Along with the experimental methods, the project will also offer training and experience in data analysis and visualization from experienced researchers in informatics and statistics.

Teichmann Project - Genomic and computational dissection of tissue architectures

Supervisor: Dr Sarah Techimann sarah.teichmann@sanger.ac.uk

Single cell genomics and spatial gene expression technologies can now be combined to provide high resolution maps of tissues. These methods are now routine, robust and scalable, and can be applied to mapping tissues in human development as well as mature adult tissues across the lifespan and across genders, and in health versus disease states. There are fundamental questions about cell lineages (e.g.in haematopoiesis, immunity, etc.), systems (e.g. skin, vasculature, immunity) and organs (e.g. kidney, lung, reproductive tissues, endometrium/decidua etc.) that can be addressed with these approaches.

We welcome postdoctoral projects that focus on specific biological tissues or systems, as well as on general overarching questions that span multiple tissues.
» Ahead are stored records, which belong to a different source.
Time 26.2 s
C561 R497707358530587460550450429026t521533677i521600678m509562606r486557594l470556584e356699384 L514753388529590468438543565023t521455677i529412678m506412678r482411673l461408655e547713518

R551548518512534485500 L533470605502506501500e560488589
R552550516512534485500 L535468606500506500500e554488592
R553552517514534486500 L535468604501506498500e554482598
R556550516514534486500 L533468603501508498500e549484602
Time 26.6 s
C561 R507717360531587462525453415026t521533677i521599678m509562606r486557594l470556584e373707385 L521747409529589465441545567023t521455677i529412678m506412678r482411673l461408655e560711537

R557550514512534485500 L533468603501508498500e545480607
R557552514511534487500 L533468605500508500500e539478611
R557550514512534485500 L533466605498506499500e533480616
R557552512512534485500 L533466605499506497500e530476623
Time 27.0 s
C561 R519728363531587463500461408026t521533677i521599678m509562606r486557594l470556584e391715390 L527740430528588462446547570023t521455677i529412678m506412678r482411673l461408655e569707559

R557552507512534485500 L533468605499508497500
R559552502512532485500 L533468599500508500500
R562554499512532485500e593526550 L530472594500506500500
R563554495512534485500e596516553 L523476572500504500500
We also value methods development projects (computational or experimental) that advance the study of tissue architectures using genomics technologies.
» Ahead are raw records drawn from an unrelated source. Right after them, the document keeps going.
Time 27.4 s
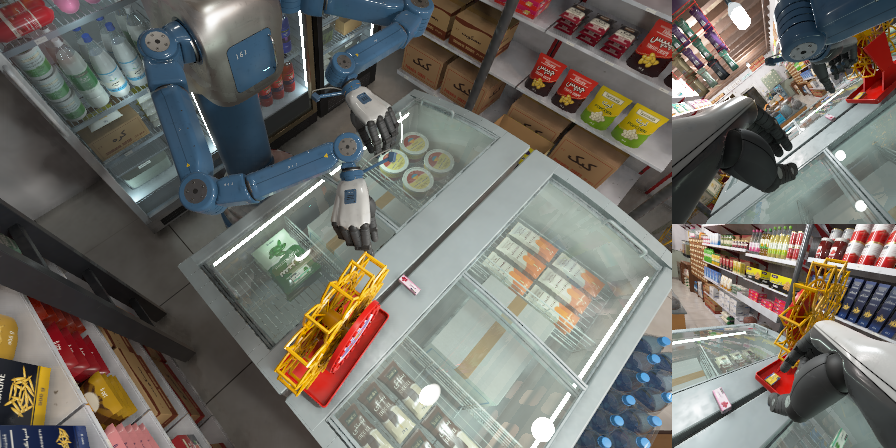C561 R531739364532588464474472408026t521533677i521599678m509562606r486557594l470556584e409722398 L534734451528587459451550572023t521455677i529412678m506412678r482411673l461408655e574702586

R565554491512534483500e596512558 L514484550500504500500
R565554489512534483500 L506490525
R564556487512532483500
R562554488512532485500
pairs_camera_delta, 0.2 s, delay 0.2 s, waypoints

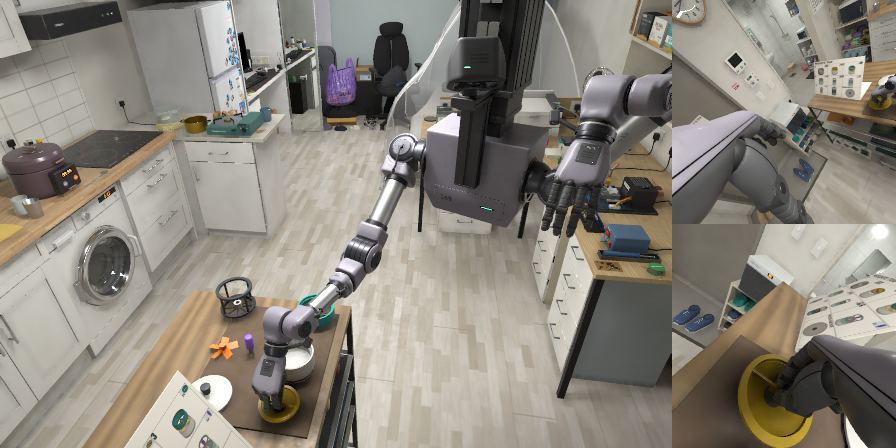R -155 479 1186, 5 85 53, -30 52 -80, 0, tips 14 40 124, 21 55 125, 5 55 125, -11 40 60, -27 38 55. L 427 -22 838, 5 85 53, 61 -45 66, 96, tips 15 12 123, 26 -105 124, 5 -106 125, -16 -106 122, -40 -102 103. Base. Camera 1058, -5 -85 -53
Vento-Tormo/Kelava Project - Establishment of endometriosis lesion-organoid screening platform

Supervisors: Dr Roser Vento-Tormo roser.vento@sanger.ac.uk and Dr Iva Kelava iva.kelava@sanger.ac.uk

Project outline:

Endometriosis is a common condition characterised by the growth of endometrial tissue outside the uterus (called “lesions”). It affects at least 10 per cent of women of reproductive age and is accompanied by many symptoms, including pain and issues with conception. Despite the high prevalence of the disease, non-invasive diagnostic tests and efficient, well-tolerated treatments are almost completely lacking. Current treatments are limited to surgical and/or hormone/analgesic treatment, both being associated with high morbidity and significant side-effects. Therefore, there is an urgent unmet clinical need for reliable non-invasive diagnostic tools and novel therapeutic approaches. Also, there is a lack of knowledge of the cellular origins and composition of endometrial lesions. The project is aimed to address those knowledge gaps by using single-cell multiomics data produced by our team to generate a model of endometriosis lesions derived from patients. To do so, we want to adapt current protocols to derive organoids from endometriosis lesions (see recent publication by our team in Nature Genetics) and establish co-culture conditions for a robust multilineage organoid platform. The development and validation of this system will be invaluable for identifying new therapeutic targets and performing drug-screenings.
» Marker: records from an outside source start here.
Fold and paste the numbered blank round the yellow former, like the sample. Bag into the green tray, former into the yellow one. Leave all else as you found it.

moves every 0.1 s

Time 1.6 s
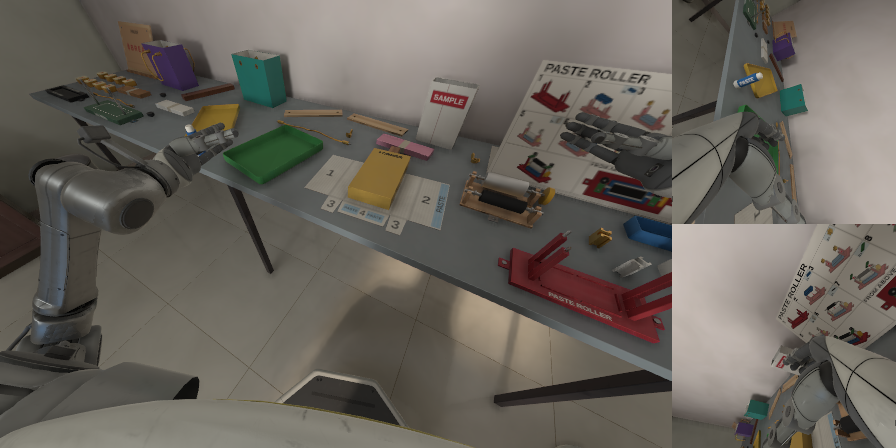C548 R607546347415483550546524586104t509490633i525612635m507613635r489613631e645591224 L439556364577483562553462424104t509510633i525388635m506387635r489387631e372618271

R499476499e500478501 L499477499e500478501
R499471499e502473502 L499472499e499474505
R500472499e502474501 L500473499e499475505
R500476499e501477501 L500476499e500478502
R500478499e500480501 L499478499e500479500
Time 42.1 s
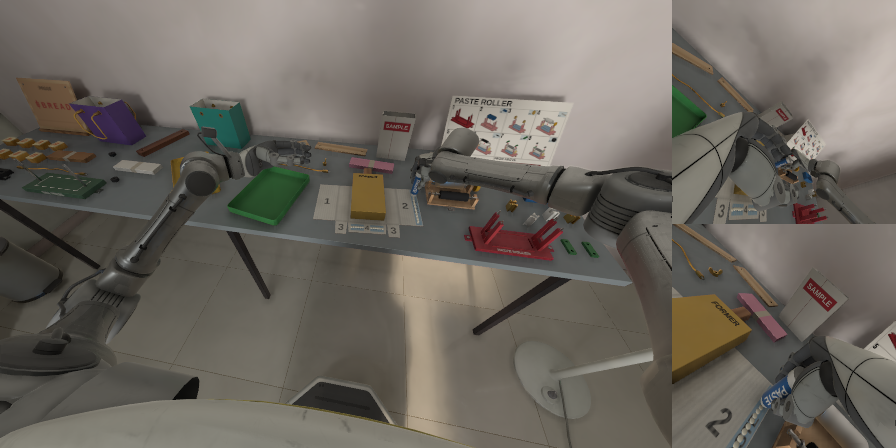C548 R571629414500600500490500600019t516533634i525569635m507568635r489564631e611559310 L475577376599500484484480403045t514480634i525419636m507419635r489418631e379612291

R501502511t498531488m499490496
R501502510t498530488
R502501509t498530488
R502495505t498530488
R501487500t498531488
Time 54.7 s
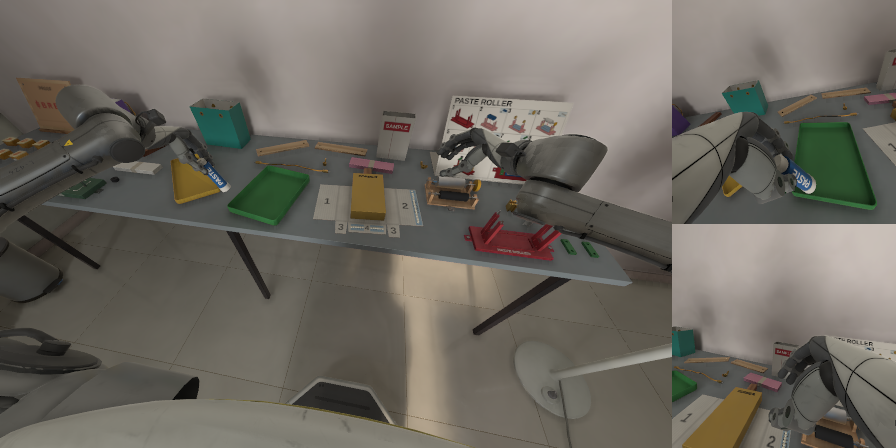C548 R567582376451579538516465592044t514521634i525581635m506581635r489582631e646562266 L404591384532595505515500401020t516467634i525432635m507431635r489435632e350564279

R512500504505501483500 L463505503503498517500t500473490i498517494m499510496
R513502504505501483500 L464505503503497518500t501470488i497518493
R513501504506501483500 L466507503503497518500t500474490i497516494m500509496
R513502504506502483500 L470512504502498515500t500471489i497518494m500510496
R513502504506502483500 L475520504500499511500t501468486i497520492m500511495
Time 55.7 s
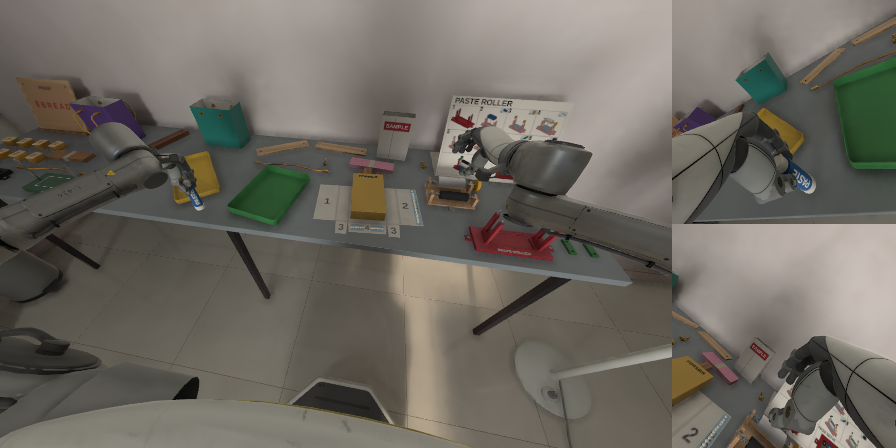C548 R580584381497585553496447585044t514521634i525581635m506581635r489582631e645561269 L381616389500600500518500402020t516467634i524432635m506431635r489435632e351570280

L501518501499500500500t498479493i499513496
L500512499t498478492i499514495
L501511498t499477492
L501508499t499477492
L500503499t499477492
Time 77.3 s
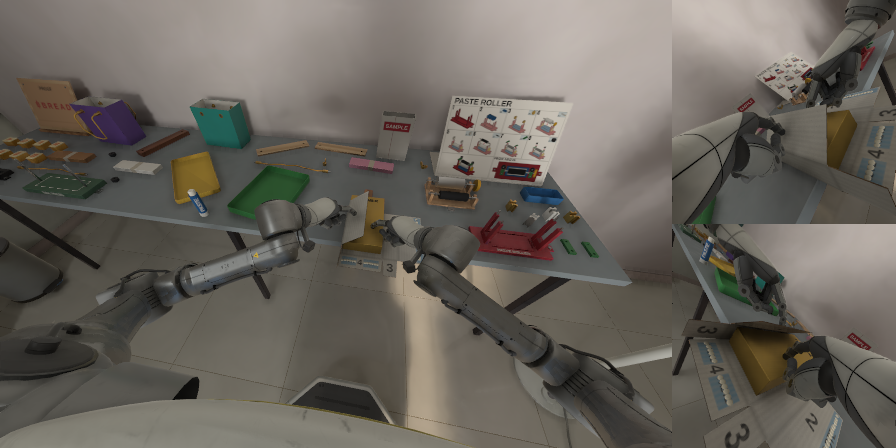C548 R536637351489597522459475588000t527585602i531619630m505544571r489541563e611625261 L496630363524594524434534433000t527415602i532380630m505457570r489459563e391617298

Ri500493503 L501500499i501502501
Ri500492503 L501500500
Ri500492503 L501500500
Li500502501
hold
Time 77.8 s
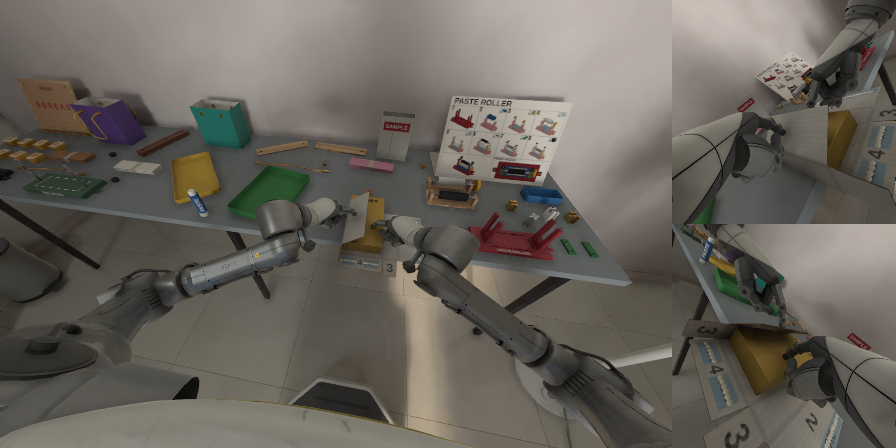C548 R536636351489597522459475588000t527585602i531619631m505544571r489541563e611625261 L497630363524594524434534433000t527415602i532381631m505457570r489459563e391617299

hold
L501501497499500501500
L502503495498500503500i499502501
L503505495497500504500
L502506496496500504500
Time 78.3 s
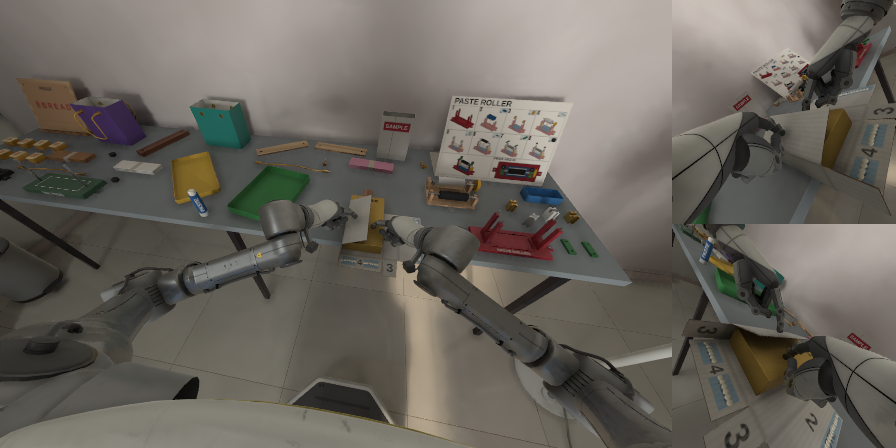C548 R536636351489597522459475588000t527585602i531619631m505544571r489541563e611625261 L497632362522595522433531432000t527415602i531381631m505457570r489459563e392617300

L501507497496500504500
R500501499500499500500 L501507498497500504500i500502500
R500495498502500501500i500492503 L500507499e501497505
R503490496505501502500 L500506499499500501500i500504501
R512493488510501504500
In our work we combine state-of-the art genomics technologies – single cell transcriptomics, multiomics and spatial transcriptomics to determine molecular pathways involved in development and disease, with a strong focus on gynaecological disorders. We welcome applicants with interest in organoids and complex co-culture methods, but also those with computational methods development background. The current team is comprised of experts in computational methods, organoid techniques, histology and tissue processing. We are also fostering strong connections with endometriosis clinics as part of our worldwide multicentre biobank.